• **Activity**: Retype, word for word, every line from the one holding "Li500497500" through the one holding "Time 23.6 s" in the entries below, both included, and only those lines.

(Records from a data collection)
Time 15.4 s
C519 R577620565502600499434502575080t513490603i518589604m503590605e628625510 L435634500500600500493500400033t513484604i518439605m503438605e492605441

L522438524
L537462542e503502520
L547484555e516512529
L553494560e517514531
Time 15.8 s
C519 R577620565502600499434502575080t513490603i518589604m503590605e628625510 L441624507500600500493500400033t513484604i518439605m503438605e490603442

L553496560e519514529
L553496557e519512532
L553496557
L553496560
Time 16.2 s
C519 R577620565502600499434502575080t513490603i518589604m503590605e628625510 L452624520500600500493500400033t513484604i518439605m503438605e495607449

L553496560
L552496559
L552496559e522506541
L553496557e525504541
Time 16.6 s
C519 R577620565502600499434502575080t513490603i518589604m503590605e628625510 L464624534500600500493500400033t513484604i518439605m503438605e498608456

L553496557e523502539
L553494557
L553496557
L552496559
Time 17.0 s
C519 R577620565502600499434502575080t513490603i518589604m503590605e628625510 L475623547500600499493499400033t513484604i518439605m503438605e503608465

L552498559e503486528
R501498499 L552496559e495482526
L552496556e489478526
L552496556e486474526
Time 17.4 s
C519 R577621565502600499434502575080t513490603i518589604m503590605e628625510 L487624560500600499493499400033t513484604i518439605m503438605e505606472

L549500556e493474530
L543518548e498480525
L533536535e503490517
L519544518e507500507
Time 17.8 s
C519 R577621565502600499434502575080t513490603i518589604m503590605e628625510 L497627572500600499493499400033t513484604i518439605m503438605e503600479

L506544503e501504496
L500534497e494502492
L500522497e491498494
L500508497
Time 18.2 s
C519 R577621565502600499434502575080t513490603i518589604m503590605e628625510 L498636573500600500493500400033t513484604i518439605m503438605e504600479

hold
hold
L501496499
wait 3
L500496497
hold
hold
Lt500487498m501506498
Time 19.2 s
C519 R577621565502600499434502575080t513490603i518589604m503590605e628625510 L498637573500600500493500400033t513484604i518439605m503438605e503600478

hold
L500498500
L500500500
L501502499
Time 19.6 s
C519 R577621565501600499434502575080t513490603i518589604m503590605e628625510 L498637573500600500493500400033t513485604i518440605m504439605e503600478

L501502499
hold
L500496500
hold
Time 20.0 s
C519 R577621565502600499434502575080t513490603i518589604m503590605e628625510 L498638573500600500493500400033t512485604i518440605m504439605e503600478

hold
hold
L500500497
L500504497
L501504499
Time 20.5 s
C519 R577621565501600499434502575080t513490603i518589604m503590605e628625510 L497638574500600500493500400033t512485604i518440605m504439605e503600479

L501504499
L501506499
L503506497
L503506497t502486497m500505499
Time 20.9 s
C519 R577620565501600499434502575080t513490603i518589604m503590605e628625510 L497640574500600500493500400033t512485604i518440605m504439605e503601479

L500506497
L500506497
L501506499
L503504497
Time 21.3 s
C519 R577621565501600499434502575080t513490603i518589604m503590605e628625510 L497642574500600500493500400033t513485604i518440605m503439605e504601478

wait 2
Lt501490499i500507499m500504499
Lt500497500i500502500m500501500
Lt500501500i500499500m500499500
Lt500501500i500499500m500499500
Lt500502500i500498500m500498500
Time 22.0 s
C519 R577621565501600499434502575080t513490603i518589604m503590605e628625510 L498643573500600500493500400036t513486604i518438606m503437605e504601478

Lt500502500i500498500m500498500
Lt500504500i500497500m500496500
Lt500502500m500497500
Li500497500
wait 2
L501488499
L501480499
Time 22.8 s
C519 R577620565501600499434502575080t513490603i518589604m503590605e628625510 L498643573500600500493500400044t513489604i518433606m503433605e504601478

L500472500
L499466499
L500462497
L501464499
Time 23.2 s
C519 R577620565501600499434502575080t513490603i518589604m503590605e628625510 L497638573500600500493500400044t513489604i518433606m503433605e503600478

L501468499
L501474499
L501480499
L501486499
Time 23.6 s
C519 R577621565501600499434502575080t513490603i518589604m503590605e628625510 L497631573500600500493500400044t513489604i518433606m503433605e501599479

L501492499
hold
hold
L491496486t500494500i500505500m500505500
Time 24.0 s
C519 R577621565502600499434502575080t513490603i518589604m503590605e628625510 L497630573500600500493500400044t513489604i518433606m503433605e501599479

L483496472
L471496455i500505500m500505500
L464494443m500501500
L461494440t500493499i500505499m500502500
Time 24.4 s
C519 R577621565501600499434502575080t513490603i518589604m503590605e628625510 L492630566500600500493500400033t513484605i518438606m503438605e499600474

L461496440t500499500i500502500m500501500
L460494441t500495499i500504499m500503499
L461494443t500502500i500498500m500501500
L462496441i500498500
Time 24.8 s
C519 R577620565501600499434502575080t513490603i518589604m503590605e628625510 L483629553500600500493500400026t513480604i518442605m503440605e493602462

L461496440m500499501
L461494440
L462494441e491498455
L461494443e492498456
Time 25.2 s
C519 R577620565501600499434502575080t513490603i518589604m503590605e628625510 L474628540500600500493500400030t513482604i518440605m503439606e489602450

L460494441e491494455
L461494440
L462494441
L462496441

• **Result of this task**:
Li500497500
wait 2
L501488499
L501480499
Time 22.8 s
C519 R577620565501600499434502575080t513490603i518589604m503590605e628625510 L498643573500600500493500400044t513489604i518433606m503433605e504601478

L500472500
L499466499
L500462497
L501464499
Time 23.2 s
C519 R577620565501600499434502575080t513490603i518589604m503590605e628625510 L497638573500600500493500400044t513489604i518433606m503433605e503600478

L501468499
L501474499
L501480499
L501486499
Time 23.6 s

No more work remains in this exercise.